Сысоев искоса глянул на своего друга: что это, дескать, с ним, из-за чего он вдруг взбеленился, ведь не родственница же она, эта красотка, ему в самом деле, чтобы сразу, вот так, с полуоборота завестись, какая это муха его вдруг укусила? А тот, чуть помолчав, – они уже подходили к стоянке самолётов, на которой, как муравьи, копошились техники и мотористы, взад и вперёд сновали водо- и маслозаправщики, – вдруг произнёс с чувством, как если бы Сысоева рядом с ним вовсе не было:

– А что хороша она, так уж действительно хороша! Прямо королева! Королева карельских лесов! Жизнь за такую отдать не жалко!

Кириллу Левашову шёл двадцать второй год, к тому же парень он был восторженный, и поэтому мог несколько преувеличить достоинства случайно увиденной им незнакомки, тем более, что и времени на её разглядывание у него было ничтожно мало, меньше, пожалуй, чем бывает над целью, когда в считанные секунды надо ввести самолёт в пикирование, прицелиться и сбросить бомбы, и всё же в главном он, видимо, не ошибся: она и в самом деле не походила на тех представительниц прекрасного пола, каких он до этого знал и повседневно видел на аэродроме, хотя среди них были не только хорошенькие, но и безусловно красивые. А вот чем не походила, чем отличалась, точно сказать, хоть убей, не мог, а только чувствовал, что это так. Может, своим необычным одеянием, – одни туфли на высоких каблуках чего стоили! – а может, и походкой. Ведь в стираной-перестираной гимнастёрке и кирзачах с безобразно широкими голенищами, в каких изо дня в день щеголяли на аэродроме местные красавицы, об изящной или хотя бы уж мало-мальски приличной походке и думать было нечего, а эта прошла так, что дух захватило – величественно и в то же время легко и непринуждённо, словно ромашки собирала на зелёном лугу. Такую походку не часто встретишь, недаром её на Руси испокон веку величавой называют, природой-матушкой она редко кому даётся, а этой вот – полной горстью. Да и осанка у неё – тоже дай бог, одна на миллион, истинно королевская. А вот лица её он толком разобрать не смог, как ни пытался. Ему показалось только, что оно у неё было как бы до глянца заласканное ветром и со светящимися ресницами, и ресницы эти на ветру шевелились, и это было так интересно и вчуже удивительно, что он, ещё ни разу не услышав её голоса, только каким-то чудом заметив мельком лёгкое движение её губ, готов был поклясться, что у неё и голос, если бы она вдруг заговорила, тоже оказался бы необыкновенным – сочным и напевно-мягким, как, наверное, речной перекат или песня мотора в предзакатный час на большой высоте.

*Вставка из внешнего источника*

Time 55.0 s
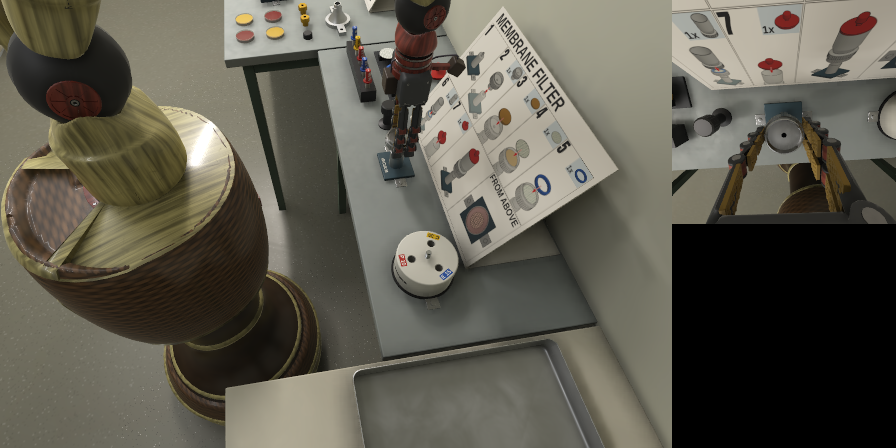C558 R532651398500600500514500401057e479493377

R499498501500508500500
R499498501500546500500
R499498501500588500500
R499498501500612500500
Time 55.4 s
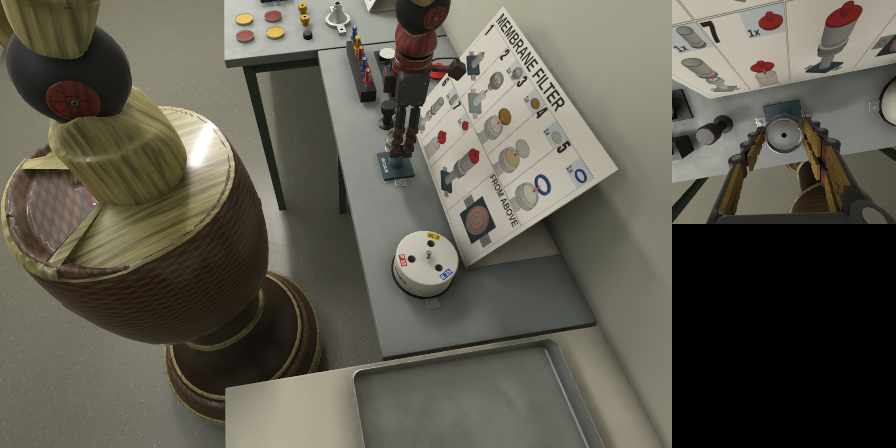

Сысоев, конечно, тоже разбирался в женщинах и тоже был удивлён появлением на аэродроме этой не совсем обычной незнакомки, и поэтому искренне поддержал его, когда тот дал волю чувствам и назвал её королевой карельских лесов.

– Королева и есть, ничего не скажешь, – подтвердил он, а потом, на мгновение присмирев, добавил таинственным полушёпотом: – А ты, кстати, заметил, с кем она шла?

Это было так неожиданно, что Кирилл озадаченно нахмурил брови и посуровел лицом, словно Сысоев своим вопросом вдруг указал ему на грозившую откуда-то опасность, пока он тут мысленно созерцал эту свою королеву. Действительно, когда он увидел её из строя, незнакомка и впрямь была не одна, её сопровождал какой-то молодой блестящий офицер, который, из-за очевидной к ней почтительности или даже робости, намеренно приотставал, держался позади, как тень. Это Левашов разглядел, а вот кто был этот офицер, разобрать не смог, и поэтому на вопрос Сысоева только с холодным недоумением сдвинул брови и отрицательно покачал головой.

Сысоев удивился.

– Так это же адъютант нашего генерала.

Теперь удивился Левашов.

– Адъютант? – запоздало пропел он. – Смотри-ка ты, он и есть, – и вдруг, почувствовав к этому самому адъютанту, которого он в общем-то еле-еле знал, нечто вроде зависти и неприязни, добавил с откровенной враждебностью: – Только почему именно с ним?

– Вот об этом я и узнаю от него самого, – многозначительно пообещал Сысоев.

– Как так? – снова насторожился Левашов, точно его собирались надуть.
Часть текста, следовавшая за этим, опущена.